In 2004, Tiwary was a lead producer for a Broadway revival of Lorraine Hansberry's A Raisin in the Sun.

In 2010, Tiwary was a co-producer for both the Broadway productions of Green Day's rock opera, American Idiot, and The Addams Family. In total, Tiwary's Broadway productions have garnered a total of 25 Tony Awards stemming from 44 Tony nominations.

Tiwary produced a stage musical of Jagged Little Pill, inspired by Alanis Morissette’s groundbreaking album of the same name, with a new story by Academy Award-winner Diablo Cody and directed by Tony Award-winner Diane Paulus.
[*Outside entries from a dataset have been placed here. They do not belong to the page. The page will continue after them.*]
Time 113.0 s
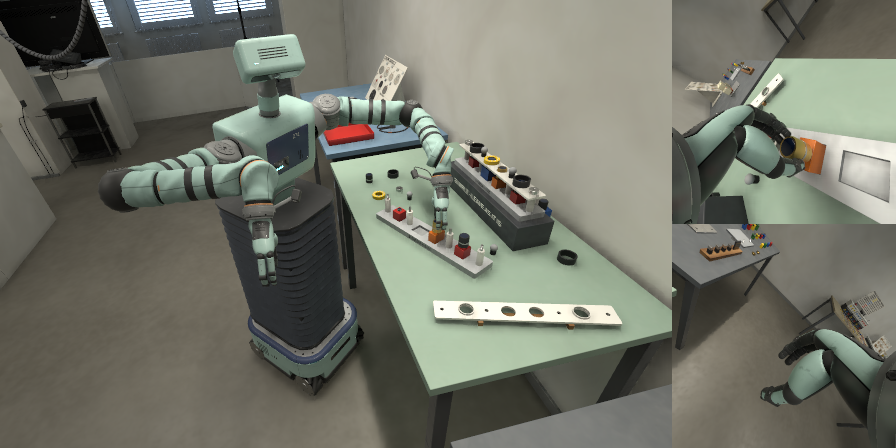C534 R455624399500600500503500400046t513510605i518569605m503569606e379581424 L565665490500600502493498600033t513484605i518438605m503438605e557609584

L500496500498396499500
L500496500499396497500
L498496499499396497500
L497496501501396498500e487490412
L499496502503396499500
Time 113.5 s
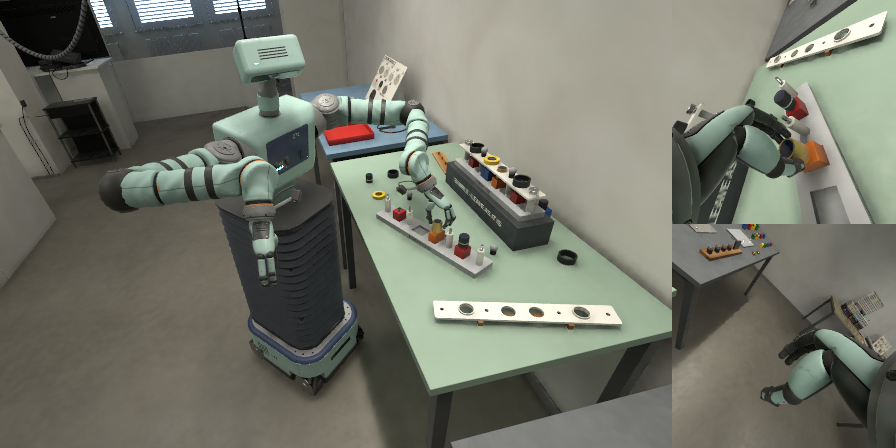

The musical played a record-breaking, sold-out world premiere at American Repertory Theater in Boston from May 5 to July 15, 2018. It opened on Broadway on December 5, 2019. The show ran for 171 performances, closing on December 17th, 2021, amid the COVID-19 pandemic.

On September 26, 2015, Tiwary hosted the Harvey Awards.
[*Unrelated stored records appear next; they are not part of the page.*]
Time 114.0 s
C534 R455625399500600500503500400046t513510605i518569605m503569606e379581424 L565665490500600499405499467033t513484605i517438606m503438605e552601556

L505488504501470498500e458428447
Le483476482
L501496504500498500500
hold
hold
Tiwary is also a pioneering producer in the world of site-specific, tech-based, and immersive theatre. He consulted on the creation and development of The Walking Dead Escape and The Walking Dead Experience. He served on the Board of Directors for New York’s seminal GAle GAtes—considered to be the founders of immersive theatre. He also produced experiential shows and installations for boundary-pushing companies such as The Wooster Group, Fischerspooner, and the São Paulo Art Biennial.

Tiwary is the Co-Founder of Musicians On Call, a nonprofit organization that uses music and entertainment to complement the healing process.

===The Fifth Beatle===
Tiwary's graphic novel The Fifth Beatle was released in November 2013 and spent several weeks on The New York Times best-seller list, reaching #1 in its third week of release. In June 2014, The Fifth Beatle was nominated for a True Believers Comics Award for "Favorite 2013 Original Graphic Novel". The Fifth Beatle was announced as an INDIEFAB 2013 GOLD Winner for Graphic Novels & Comics. On July 25, 2014, The Fifth Beatle received the Eisner Award for Best Reality-Based Work. On September 6, 2014, at Baltimore Comic-Con, The Fifth Beatle won two Harvey Awards for "Best Graphic Album - Original" and "Best Biographical, Historical, or Journalistic Presentation". A paperback edition was released in October 2016.
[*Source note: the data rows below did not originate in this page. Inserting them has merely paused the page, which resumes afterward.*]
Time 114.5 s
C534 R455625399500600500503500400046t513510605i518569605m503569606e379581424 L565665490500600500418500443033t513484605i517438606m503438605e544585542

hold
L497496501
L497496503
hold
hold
Tiwary is attached to write and produce a television miniseries based on The Fifth Beatle. Sonar Entertainment has optioned the rights to The Fifth Beatle for development as a multi-part television event series. Tiwary will pen the series adaptation and serve as executive producer. The project has also acquired rights to Beatles songs from Sony.

===TEG+===
On February 23, 2022, Tiwary closed an equity investment to launch TEG+, expanding on his award-winning work at Tiwary Entertainment Group. With the addition of former Netflix and Donners’ Company exec, Jack Leslie, as co-president and Head of Film + Television, TEG+ is primed to impact film and television immediately. TEG+ focuses entirely on working with high-profile original music, premier established music catalogs, A-list musicians, and composers—creating narrative entertainment for all forms of media and technology (stage, film, TV, NFTs, etc.). TEG+’s first venture into TV and film is the previously announced limited TV series The Fifth Beatle: The Brian Epstein Story. The Fifth Beatle is the only project about Brian Epstein with The Beatles music/song rights in place and is the first non-documentary bio project about the Beatles to have secured access to their music/songs. The Fifth Beatle is part of a slate of ten new projects revolving around high-profile music, the rest of which will be announced in the coming months. TEG+ named Elie Landau as Chief Operating Officer on March 11, 2022.

TEG+ announced its next project on March 11, 2022. Acquiring the stage rights to the beloved children's book Harold and the Purple Crayon by Crockett Johnson with plans to adapt it into a Broadway production, the musical will feature new and original songs composed by pop group AJR’s Jack and Ryan Met. TEG+ is still in the process of securing a book writer for the Broadway adaptation.

==Personal life==
Tiwary lives in New York with his wife, author, researcher, professor of psychology and neuroscience, Dr. Tracy Dennis-Tiwary, and their two children, Kavi and Nandini.